EP by Mimi Webb
- Released: 22 October 2021
- Length: 22:10
- Label: Epic

Mimi Webb chronology
|  | Seven Shades of Heartbreak (2021) | Amelia (2023) |

Singles from Seven Shades of Heartbreak
- "Good Without" Released: 26 March 2021; "Dumb Love" Released: 11 June 2021; "24/5" Released: 10 September 2021; "Halfway" Released: 22 October 2021;

= Seven Shades of Heartbreak =

Seven Shades of Heartbreak is the debut extended play by British singer Mimi Webb.

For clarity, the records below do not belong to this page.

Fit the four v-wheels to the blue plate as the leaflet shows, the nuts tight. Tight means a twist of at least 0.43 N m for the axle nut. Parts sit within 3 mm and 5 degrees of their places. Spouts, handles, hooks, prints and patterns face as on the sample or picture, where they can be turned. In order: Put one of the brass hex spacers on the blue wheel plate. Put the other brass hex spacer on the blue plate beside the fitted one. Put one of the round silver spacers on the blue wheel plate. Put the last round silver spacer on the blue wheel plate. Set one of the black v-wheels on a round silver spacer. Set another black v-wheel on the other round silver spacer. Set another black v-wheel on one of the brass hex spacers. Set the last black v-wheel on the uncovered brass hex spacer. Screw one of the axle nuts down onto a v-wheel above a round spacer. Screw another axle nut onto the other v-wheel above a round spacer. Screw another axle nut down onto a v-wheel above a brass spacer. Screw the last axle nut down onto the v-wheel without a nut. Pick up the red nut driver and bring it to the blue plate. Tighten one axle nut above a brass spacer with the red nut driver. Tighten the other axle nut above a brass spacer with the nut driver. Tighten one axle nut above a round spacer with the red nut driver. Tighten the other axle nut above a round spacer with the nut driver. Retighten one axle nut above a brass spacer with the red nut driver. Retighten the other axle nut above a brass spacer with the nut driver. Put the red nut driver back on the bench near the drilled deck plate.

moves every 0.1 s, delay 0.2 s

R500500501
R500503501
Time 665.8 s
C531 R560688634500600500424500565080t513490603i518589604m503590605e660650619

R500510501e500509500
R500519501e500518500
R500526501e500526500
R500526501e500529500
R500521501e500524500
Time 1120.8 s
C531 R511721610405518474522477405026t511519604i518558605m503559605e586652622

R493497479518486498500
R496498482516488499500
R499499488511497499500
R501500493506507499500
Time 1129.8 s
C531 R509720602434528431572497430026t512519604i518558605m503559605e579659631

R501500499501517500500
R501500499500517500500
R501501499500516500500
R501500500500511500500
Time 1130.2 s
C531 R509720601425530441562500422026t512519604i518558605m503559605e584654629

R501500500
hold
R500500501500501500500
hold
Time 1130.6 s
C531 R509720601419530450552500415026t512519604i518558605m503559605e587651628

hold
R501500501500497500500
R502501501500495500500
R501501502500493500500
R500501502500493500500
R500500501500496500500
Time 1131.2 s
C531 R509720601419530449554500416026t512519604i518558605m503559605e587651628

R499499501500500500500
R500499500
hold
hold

It was released on 22 October 2021 through Epic Records and peaked at number 9 on the British Chart.

==Track listing==

Seven Shades of Heartbreak track listing
| No. | Title | Writer(s) | Producer(s) | Length |
|---|---|---|---|---|
| 1. | "Dumb Love" | Mimi Webb; Amie Miriello; Garen Gueyikian; Johnny Black; | Johnny Black; Garen Gueyikian; | 3:26 |
| 2. | "24/5" | Webb; Fridolin Walcher; Sam Merrifield; | Freedo | 2:38 |
| 3. | "Little Bit Louder" | Webb; Sean Douglas; Benjamin Kohn; Pete Kelleher; Tom Barnes; | TMS | 2:35 |
| 4. | "Heavenly" | Webb; Andrew Jackson; Duck Blackwell; Nick Gale; | Digital Farm Animals; Duck; | 4:03 |
| 5. | "Halfway" | Webb; Cleo Tighe; Philip Plested; Kelleher; Barnes; Kohn; | TMS | 3:17 |
| 6. | "Good Without" | Webb; Walcher; Merrifield; | Freedo | 3:02 |
| 7. | "Lonely in Love" | Webb; Peter Rycroft; Andrew Murray; James Birt; James Murray; Mustafa Omer; Tom Mann; | Mojam; Lostboy; | 3:06 |

==Charts==

Chart performance for Seven Shades of Heartbreak
| Chart (2021) | Peak position |
|---|---|
| Irish Albums (OCC) | 18 |
| Norwegian Albums (VG-lista) | 27 |
| Scottish Albums (OCC) | 15 |
| Swiss Albums (Schweizer Hitparade) | 94 |
| UK Albums (OCC) | 9 |

==Certifications==

Certifications for Seven Shades of Heartbreak
| Region | Certification | Certified units/sales |
| Norway (IFPI Norway) | Gold | 10,000^{‡} |
| United Kingdom (BPI) | Silver | 60,000^{‡} |
^{‡} Sales+streaming figures based on certification alone.